Tag: St. Andrew’s Church

  • Bacton – St. Andrew’s Church

    Bacton – St. Andrew’s Church

    Overlooking the sea and Bacton Gas Terminal, this church was originally constructed in the fourteenth century, although was remodelled in the fifteenth century.

    The church was heavily restored and faffed about with in 1847 and it was partly reroofed in 1895. What was discovered during the Victorian restoration were numerous wall paintings, some half an inch thick, which displayed stories relating to St. Christopher. Some of these wall paintings, thought to be from the late fifteenth or early sixteenth centuries, are still visible inside the church. And, as a reminder that crime has always been a problem for churches, in the 1840s someone pinched lead from the roof.

    The sign said that the church was open. The church was shut.

    The four-stage tower is from the mid to late fourteenth-century.

    I understand that sometimes creativity is needed with historic buildings when elements such as air conditioning, heating or ventilation are added. But this is bloody ridiculous.

    I’m not sure that we were entirely aware when we were at the church how dark it had become.

    Below is a photo of the church in 1955, those neat bush things leading to the porch have now gone.

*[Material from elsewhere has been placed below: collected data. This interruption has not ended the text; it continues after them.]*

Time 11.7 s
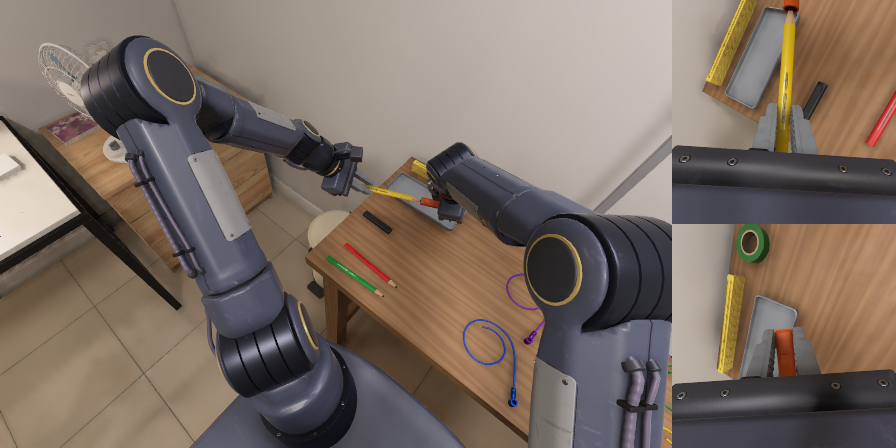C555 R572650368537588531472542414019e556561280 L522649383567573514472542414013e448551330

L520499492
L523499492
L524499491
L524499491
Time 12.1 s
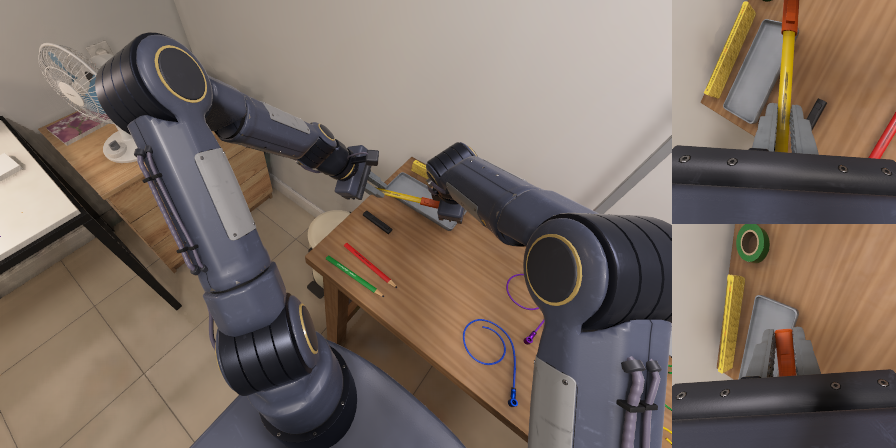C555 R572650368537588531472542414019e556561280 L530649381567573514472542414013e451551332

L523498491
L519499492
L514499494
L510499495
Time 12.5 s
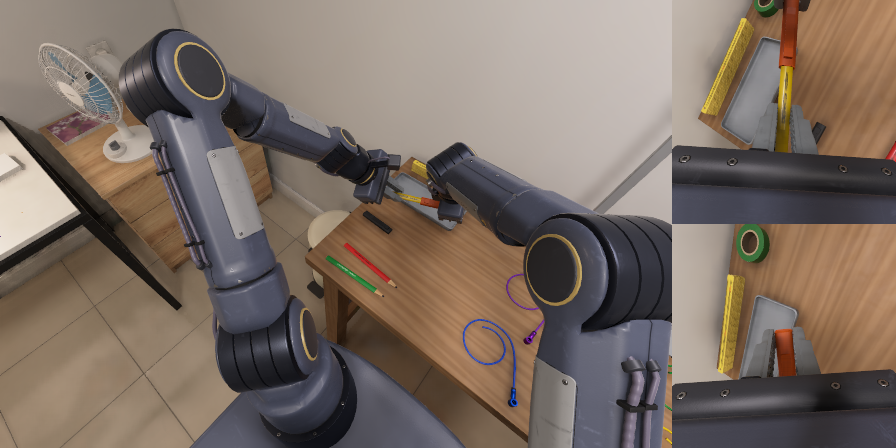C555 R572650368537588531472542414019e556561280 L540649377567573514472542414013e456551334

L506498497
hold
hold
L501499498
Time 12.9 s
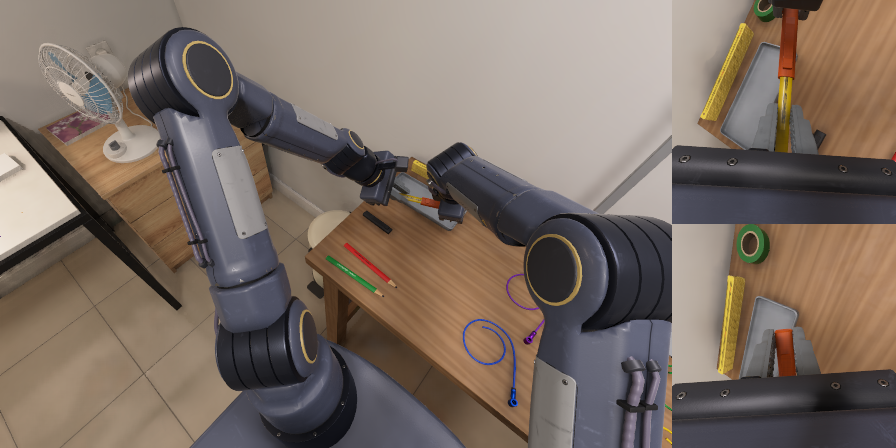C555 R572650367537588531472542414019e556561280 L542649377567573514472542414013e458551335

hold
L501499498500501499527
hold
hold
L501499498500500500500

  • Gorleston – St. Andrew’s Church

    Gorleston – St. Andrew’s Church

    There has been a church here since the Saxon period, although the current building primarily dates from between the thirteenth to fifteenth centuries.

    The church is relatively sizeable, with aisles on both sides of the building. The church is built with flint and pebbles, with an extensive Victorianisation taking place in 1872, as well as a long-needed repair to the dilapidated thatched roof, which was replaced with slates. There’s a modern-day extension to the building which is used by the parish, but it’s not particularly sensitive and it perhaps disrupts the feel of the churchyard.

    The church has put protection up on its windows, I assume due to past problems with vandalism. It’s sad to see a priest’s door with an iron grille up outside of it though, but best to be safe than sorry. On the left is the south porch, which was reconstructed in 1872. If I had visited this church 200 years ago it would have looked probably quite beautiful with its thatched roof, extensive churchyard and medieval feel, but much has changed since then.

    The three-stage church tower, which is from the thirteenth century and is quite understated with its relatively small windows.

    I have no idea what is going on with the churchyard, but there is some ridiculous spacing going on of the gravestones. Normally, gravestones are vaguely near to each other, but for reasons unknown to me there are sizeable gaps between them all. I can only imagine that someone has been moving them about, or taking some out, unless for centuries they seem to think that the dead are somehow anti-social.

    There was a theft here in 1909, when Edward Lighton of 20 Nile Road in the town wrote to the press to report that his books had been stolen from the box where he placed them under one of the pews. Although his box shouldn’t have been there, he found it convenient to store his prayer and hymn books. Not wishing to become a cold case crime detective, I just get the suspicion that another parishioner didn’t like him doing that. Lighton wrote in his letter that “two wrongs don’t make one right, and although I illegally left them, it cannot justify a thief in stealing them”.

    The church was open to visitors when I meandered around it, but there was a funeral taking place and so it hardly seemed an appropriate moment to pop inside.

  • Lamas – St. Andrew’s Church

    Lamas – St. Andrew’s Church

    Although there was a previous church on this site from the Anglo-Saxon period, the current nave mostly dates to the fifteenth century and until relatively recently, the church would have been thatched. What is noticeable is that the chancel is at an angle to the nave, which the listed building record explains is known as a weeping chancel. The chancel was rebuilt in the 1880s (there’s a plan from 1887 here), using stone from the former chancel, likely on the foundations of the old structure.

    Ian Hinton, from the UEA although he doesn’t specifically mention Lamas, wrote a document about weeping chances and there seems to be no single reason as to why they were constructed like that. It doesn’t seem that anyone knows why the chancel here is built like this, although Hinton gives plenty of suggestions as to why churches were once constructed in this manner.

    The church tower, which was partly rebuilt in the 1880s.

    The lean is also visible from the north side, with one of the doors bricked up. Incidentally, this church is sited in a rather tranquil location and it is also located by the peacefully flowing river.

    This is a scratch dial, or a mass dial, and since the one at Ingham Church was explained to me by a guide, I’ve started to notice more of them. They are used as a sundial for canonical hours and there would have been a peg in the hole which would have cast a shadow. Having written that though, this one looks quite new and so is probably from the late nineteenth-century renovation.

    I thought that this was quite a graceful tree in the churchyard.

    Always sad to see stones broken, but at least they haven’t been turned into paving slabs.

    The south porch which was renovated in 1977 for the Queen’s Silver Jubilee which the listed building record notes has a coffin lid step.

    Sadly, I suspect that the readable element on this stone won’t last much longer.